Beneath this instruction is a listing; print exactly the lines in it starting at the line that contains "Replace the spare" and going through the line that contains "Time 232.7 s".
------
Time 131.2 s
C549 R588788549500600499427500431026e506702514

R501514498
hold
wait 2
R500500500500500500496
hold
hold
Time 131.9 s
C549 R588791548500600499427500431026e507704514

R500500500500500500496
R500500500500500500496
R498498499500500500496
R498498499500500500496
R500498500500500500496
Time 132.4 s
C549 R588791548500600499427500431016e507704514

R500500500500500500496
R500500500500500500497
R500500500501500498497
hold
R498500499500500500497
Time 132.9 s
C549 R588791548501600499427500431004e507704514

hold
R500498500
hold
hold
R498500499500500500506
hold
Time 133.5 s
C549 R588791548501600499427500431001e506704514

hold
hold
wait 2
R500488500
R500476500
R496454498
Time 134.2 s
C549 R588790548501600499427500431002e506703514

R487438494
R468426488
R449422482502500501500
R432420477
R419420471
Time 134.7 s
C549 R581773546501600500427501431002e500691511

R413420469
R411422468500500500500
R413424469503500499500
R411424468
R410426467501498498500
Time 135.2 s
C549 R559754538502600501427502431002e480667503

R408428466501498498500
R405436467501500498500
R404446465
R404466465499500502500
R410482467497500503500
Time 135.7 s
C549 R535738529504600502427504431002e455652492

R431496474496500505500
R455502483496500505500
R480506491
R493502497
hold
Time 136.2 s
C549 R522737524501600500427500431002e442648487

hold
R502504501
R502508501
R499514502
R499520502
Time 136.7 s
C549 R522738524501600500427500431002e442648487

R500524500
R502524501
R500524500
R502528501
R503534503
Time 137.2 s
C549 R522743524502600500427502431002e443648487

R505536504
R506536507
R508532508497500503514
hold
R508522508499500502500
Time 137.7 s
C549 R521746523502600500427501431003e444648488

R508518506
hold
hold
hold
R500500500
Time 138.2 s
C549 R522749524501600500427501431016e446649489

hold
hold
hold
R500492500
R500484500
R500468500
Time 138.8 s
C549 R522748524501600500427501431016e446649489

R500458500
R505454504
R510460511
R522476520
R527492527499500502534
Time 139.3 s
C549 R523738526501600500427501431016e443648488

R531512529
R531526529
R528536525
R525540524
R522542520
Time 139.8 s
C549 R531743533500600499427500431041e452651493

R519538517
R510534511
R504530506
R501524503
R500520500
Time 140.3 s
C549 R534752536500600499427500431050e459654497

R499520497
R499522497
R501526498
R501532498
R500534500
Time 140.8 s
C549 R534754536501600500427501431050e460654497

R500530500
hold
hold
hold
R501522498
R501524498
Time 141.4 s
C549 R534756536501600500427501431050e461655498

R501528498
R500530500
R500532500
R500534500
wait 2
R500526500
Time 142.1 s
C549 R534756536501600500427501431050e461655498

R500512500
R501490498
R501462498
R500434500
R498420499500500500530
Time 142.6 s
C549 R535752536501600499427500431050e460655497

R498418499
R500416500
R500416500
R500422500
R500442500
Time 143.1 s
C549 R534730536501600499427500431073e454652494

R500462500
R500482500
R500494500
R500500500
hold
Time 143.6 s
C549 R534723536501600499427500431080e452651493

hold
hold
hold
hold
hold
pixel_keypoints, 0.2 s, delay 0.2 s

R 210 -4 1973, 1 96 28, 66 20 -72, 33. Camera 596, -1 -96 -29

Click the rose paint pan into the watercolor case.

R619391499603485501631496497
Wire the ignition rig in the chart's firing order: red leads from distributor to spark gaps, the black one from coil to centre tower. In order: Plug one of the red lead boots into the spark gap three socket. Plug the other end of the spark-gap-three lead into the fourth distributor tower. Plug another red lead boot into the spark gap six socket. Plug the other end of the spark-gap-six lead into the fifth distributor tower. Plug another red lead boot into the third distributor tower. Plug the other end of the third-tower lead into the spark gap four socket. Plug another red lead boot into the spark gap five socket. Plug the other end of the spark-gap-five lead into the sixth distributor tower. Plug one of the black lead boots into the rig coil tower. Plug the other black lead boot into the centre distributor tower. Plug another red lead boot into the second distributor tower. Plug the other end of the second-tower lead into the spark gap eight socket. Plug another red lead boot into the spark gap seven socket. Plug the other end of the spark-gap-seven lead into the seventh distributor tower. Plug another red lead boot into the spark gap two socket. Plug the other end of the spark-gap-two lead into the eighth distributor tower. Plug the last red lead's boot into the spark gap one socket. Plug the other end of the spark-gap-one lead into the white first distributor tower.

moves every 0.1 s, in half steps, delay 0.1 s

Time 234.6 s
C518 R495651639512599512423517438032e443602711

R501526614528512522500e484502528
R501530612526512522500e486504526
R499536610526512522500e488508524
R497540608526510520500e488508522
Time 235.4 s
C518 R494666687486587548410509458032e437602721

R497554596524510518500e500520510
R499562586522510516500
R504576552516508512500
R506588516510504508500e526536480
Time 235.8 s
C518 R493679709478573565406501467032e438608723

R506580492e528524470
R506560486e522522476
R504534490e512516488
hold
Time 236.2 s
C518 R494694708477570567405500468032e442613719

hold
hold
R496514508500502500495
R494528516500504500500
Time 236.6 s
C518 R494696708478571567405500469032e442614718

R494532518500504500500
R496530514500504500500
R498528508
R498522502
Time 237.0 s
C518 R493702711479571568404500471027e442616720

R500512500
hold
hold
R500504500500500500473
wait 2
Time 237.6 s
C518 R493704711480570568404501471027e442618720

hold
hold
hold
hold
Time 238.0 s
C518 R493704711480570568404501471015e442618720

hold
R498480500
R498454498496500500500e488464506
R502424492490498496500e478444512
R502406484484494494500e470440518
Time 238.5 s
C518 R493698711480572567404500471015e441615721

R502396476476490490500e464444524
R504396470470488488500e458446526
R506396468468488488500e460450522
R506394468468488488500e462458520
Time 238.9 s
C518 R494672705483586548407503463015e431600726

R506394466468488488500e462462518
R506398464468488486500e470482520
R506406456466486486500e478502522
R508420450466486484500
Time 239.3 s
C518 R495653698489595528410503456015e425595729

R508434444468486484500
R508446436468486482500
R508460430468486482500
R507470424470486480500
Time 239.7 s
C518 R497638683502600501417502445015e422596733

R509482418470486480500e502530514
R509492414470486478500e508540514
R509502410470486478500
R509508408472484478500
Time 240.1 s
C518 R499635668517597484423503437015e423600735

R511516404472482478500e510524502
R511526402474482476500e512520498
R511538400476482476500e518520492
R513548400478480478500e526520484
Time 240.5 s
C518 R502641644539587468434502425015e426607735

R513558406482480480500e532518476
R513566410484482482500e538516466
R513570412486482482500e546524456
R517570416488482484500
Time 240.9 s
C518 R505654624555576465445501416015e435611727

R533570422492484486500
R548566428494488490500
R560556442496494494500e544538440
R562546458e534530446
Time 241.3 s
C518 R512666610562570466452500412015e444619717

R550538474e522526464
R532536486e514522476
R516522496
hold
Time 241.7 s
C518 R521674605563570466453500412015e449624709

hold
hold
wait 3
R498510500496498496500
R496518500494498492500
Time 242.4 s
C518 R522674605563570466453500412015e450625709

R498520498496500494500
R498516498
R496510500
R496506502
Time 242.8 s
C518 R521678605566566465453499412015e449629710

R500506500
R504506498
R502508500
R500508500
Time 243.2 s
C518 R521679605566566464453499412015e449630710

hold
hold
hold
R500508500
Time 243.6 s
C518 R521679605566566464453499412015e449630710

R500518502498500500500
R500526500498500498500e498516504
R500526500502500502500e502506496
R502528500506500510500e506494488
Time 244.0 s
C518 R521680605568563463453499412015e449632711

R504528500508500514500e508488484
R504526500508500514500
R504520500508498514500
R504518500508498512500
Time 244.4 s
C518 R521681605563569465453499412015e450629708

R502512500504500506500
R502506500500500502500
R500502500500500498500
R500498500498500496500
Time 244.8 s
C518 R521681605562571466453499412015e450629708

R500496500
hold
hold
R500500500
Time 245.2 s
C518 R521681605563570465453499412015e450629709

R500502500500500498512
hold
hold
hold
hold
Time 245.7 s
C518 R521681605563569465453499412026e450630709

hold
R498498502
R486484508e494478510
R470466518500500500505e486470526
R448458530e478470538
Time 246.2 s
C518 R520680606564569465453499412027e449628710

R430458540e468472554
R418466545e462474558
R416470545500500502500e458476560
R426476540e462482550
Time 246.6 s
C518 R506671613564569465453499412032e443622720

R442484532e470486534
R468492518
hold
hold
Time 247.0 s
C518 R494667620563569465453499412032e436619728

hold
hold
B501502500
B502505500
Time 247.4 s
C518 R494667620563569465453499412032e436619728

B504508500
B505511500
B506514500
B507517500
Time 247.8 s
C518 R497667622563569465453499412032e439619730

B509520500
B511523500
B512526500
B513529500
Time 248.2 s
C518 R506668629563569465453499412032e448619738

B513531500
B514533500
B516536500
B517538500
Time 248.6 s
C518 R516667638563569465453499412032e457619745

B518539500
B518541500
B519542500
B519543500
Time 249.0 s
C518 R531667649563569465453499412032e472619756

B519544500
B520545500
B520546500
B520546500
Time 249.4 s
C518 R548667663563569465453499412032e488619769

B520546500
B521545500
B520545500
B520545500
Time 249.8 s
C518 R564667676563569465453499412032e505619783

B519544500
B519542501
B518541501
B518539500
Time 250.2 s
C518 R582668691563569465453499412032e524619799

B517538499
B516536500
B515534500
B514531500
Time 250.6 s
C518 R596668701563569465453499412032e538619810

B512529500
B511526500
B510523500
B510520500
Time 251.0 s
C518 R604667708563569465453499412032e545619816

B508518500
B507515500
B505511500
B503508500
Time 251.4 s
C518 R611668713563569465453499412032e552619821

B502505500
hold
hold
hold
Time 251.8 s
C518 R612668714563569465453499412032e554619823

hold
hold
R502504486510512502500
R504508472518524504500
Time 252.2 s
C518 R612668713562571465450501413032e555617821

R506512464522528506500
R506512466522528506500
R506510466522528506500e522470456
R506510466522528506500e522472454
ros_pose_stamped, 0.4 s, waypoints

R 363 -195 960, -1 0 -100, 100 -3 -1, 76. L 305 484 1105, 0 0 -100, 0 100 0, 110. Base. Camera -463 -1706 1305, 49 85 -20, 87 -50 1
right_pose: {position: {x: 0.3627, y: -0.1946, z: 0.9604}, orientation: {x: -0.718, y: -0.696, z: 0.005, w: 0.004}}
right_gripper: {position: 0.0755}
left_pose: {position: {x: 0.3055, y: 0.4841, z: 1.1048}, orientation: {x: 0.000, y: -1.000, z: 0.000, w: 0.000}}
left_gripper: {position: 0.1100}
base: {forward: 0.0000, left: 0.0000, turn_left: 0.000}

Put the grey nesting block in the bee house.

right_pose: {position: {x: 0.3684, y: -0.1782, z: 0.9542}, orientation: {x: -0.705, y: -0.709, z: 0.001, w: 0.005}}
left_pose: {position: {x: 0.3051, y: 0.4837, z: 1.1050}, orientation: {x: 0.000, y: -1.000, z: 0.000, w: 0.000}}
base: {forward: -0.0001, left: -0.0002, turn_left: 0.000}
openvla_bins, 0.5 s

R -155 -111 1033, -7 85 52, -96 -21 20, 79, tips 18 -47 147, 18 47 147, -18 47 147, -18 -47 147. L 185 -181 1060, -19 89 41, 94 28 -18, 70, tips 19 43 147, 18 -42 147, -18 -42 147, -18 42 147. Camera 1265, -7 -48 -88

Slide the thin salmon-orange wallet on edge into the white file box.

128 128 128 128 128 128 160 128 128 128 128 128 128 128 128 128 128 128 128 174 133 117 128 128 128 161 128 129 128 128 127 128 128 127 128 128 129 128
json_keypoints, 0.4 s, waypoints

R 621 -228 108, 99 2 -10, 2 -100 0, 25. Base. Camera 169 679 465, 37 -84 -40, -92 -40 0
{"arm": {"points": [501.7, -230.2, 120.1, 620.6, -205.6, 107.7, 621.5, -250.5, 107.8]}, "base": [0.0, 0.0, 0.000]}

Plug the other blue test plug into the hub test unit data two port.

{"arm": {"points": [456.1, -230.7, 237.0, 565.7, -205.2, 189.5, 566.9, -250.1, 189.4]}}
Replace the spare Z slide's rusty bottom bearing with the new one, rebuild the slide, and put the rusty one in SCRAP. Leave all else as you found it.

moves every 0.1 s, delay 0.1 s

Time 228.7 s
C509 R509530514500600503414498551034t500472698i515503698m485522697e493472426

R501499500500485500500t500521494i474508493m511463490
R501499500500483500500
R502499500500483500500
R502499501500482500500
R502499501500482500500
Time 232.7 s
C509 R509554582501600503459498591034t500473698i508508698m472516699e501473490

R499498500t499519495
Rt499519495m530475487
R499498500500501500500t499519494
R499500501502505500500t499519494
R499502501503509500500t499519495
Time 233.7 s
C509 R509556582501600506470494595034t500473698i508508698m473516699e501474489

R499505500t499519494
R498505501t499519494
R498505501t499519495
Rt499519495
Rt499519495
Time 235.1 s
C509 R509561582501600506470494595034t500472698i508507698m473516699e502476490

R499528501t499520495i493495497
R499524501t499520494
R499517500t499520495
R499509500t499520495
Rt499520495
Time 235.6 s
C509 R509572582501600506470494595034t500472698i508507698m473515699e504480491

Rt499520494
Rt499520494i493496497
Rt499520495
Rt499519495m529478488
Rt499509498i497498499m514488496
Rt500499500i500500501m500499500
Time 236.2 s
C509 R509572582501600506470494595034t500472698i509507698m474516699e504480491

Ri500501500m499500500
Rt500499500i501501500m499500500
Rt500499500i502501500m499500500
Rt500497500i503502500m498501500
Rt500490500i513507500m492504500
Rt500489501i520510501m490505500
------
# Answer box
Replace the spare Z slide's rusty bottom bearing with the new one, rebuild the slide, and put the rusty one in SCRAP. Leave all else as you found it.

moves every 0.1 s, delay 0.1 s

Time 228.7 s
C509 R509530514500600503414498551034t500472698i515503698m485522697e493472426

R501499500500485500500t500521494i474508493m511463490
R501499500500483500500
R502499500500483500500
R502499501500482500500
R502499501500482500500
Time 232.7 s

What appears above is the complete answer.